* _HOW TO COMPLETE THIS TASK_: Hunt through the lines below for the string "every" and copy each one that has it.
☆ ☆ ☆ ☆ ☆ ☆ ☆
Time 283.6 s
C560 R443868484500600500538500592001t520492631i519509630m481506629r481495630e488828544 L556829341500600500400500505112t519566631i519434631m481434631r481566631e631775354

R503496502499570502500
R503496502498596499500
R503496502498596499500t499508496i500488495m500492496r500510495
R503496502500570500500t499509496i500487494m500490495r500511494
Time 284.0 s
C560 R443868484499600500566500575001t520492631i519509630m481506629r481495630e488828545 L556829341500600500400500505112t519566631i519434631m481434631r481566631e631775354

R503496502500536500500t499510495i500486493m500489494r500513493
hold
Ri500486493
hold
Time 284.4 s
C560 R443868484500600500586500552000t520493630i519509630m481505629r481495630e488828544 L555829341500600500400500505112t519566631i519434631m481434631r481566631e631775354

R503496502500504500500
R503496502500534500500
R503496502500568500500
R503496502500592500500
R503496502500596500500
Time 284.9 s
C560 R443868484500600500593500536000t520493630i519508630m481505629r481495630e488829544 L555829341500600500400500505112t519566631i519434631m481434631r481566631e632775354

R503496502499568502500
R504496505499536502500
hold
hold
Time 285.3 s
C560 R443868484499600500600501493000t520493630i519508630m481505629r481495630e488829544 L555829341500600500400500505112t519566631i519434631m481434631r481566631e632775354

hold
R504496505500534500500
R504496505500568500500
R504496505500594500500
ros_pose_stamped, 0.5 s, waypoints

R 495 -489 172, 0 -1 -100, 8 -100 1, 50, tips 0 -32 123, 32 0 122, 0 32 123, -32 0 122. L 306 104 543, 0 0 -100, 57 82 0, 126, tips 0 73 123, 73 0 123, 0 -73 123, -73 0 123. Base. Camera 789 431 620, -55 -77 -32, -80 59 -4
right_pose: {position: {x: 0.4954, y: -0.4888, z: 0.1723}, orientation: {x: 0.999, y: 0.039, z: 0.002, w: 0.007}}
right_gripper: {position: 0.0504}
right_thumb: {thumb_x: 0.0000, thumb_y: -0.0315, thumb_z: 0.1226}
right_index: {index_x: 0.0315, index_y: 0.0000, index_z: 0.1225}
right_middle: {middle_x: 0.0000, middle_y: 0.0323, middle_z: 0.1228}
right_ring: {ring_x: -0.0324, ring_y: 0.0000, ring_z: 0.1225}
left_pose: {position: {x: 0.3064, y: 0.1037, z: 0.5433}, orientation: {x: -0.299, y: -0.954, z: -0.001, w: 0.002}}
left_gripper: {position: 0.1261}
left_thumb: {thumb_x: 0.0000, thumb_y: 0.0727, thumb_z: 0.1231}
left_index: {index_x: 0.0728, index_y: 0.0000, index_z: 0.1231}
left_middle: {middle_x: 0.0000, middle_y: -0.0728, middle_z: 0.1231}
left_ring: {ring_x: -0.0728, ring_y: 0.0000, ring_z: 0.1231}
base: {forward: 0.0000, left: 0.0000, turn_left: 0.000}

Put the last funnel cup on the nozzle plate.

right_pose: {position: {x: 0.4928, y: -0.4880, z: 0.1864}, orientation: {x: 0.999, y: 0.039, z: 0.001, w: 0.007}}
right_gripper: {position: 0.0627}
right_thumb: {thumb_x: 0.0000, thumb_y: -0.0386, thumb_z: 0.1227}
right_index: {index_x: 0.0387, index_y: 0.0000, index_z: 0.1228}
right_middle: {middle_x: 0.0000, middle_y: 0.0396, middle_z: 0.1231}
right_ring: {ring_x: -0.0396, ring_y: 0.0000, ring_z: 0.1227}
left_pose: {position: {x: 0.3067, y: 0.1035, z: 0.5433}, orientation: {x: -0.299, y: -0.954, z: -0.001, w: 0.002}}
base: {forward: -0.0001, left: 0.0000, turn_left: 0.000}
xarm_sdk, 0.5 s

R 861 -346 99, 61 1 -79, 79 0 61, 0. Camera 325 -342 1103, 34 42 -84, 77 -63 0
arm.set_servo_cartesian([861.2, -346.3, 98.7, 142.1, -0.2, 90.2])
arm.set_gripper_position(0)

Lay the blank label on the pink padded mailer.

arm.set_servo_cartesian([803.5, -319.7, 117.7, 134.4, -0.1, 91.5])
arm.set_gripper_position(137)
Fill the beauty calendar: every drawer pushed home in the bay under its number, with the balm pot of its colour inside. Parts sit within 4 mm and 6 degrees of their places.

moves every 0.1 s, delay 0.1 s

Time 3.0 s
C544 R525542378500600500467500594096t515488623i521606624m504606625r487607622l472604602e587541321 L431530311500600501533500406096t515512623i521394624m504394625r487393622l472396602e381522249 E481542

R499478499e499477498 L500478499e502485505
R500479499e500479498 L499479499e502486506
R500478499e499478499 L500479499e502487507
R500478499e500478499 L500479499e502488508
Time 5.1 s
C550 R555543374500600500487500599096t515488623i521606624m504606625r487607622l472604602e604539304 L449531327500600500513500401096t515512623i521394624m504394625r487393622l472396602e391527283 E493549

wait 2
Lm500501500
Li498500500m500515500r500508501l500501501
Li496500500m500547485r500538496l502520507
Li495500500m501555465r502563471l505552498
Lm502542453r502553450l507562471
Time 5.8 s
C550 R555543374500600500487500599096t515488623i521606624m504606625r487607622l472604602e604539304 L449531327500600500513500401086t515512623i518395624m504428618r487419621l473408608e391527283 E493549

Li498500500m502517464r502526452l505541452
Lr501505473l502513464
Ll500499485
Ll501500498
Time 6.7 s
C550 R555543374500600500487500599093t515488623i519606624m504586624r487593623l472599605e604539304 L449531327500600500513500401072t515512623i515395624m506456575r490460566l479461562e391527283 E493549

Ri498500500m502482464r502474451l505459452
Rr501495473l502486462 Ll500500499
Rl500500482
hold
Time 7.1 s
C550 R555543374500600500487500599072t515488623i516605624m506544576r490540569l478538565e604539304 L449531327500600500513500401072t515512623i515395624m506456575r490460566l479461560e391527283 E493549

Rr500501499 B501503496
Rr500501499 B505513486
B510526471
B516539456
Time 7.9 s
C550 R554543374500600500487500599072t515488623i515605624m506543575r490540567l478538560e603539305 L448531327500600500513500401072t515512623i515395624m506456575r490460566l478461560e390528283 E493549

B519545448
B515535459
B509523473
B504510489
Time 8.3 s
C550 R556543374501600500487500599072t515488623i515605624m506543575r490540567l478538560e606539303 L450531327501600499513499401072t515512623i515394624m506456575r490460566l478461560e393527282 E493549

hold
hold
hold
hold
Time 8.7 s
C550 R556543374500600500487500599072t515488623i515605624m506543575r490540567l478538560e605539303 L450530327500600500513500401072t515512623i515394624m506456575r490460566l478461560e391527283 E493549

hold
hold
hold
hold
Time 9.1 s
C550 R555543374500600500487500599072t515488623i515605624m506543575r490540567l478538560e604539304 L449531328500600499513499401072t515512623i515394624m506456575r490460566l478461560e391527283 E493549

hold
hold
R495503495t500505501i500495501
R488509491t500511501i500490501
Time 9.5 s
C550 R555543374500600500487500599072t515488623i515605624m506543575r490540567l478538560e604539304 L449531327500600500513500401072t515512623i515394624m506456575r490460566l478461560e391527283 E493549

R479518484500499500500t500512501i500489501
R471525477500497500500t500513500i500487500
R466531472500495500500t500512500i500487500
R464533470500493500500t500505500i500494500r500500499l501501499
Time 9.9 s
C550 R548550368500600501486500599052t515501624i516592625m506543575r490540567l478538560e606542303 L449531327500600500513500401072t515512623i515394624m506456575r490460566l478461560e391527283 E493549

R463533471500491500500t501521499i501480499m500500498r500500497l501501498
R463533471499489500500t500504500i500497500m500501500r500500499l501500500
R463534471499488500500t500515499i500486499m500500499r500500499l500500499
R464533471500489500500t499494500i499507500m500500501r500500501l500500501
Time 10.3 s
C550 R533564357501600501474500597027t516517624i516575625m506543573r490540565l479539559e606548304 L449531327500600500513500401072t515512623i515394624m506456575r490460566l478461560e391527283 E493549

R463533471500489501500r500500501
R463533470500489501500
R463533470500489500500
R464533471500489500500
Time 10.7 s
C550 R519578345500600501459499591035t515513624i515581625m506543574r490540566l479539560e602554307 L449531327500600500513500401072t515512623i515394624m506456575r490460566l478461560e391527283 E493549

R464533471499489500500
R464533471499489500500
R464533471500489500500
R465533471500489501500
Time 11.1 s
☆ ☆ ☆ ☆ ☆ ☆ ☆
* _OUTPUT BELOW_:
Fill the beauty calendar: every drawer pushed home in the bay under its number, with the balm pot of its colour inside. Parts sit within 4 mm and 6 degrees of their places.
moves every 0.1 s, delay 0.1 s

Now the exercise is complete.